Sebelum Awang sepenuhnya keluar dari mobilnya, Bagas emmeluknya dan menangis sedemikian kerasnya hingga mengguncang tubuh Awang.
"Apakah kamu baik-baik saja, Nak?"
Jelas Bagas sedang tidak baik-baik, dan Awang ingin menampar mulutnya sendiri untuk pertanyaan bodohnya yang kedua. Anak laki-laki itu telah melihat sesuatu, dan itu berasal dari rumah duka.
Bagas terus menangis, dan dengan sedikit usaha, Awang mengangkatnya dan membawanya ke dalam rumah.
Ketika dia mencoba untuk menurunkannya, rasanya tidak mungkin. Bocah itu menjepitnya seperti catok. Kekuatan yang dimiliki seorang anak kecil yang ketakutan sungguh luar biasa.
Kira-kira satu jam kemudian, Awang menelepon ke klinik untuk memberi tahu mereka bahwa dia tidak akan masuk sampai jam sebelas. Bagas baru bisa tenang meski belum bisa berbicara. Kuntum datang dan pergi lagi.

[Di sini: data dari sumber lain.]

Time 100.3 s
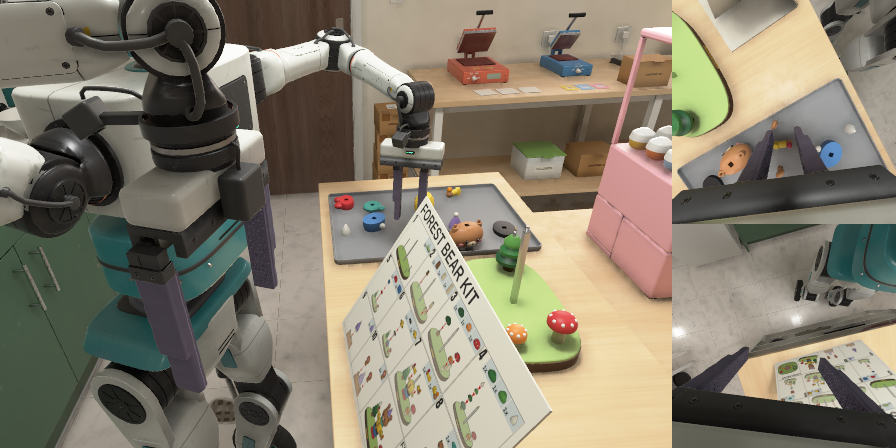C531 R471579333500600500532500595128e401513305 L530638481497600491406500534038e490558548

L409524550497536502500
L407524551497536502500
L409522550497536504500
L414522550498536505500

Halida sangat terguncang dengan kematian Johar, dan Kuntum berusaha menghiburnya sejak pukul lima tiga puluh pagi itu. Istri psikiater itu entah bagaimana merasa kematian Johar adalah salahnya, dan terus menggumamkan sesuatu tentang kursi goyang.
Pagi itu adalah pagi yang aneh dan menegangkan. Kematian Johar saja sudah cukup membuatnya terguncang, tetapi pulang dari sana untuk menemukan Bagas ketakutan setengah mati di halaman samping, rasanya terlalu berlebihan.

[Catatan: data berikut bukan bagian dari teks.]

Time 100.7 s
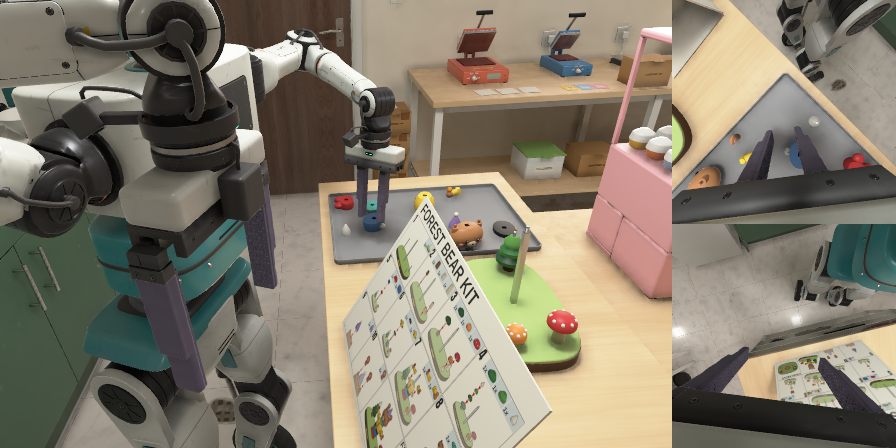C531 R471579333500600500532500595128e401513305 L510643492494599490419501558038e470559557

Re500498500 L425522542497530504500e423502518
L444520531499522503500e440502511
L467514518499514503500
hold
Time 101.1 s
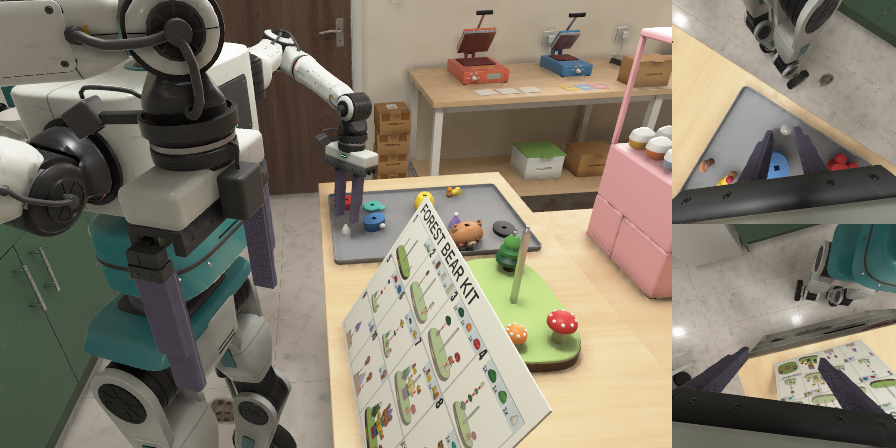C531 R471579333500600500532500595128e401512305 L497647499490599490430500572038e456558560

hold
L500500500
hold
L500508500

Beberapa minggu terakhir ini terasa seperti drama lakon ruamh sakit jiwa dan Awang mulai bosan.
Sesuatu akan terjadi cepat atau lambat, dan dia masih tidak begitu yakin bahwa itu bukan dia yang menjadi penyebabnya.
"Bagas, bisakah kamu memberitahuku apa yang  kamu lihat di luar sana?"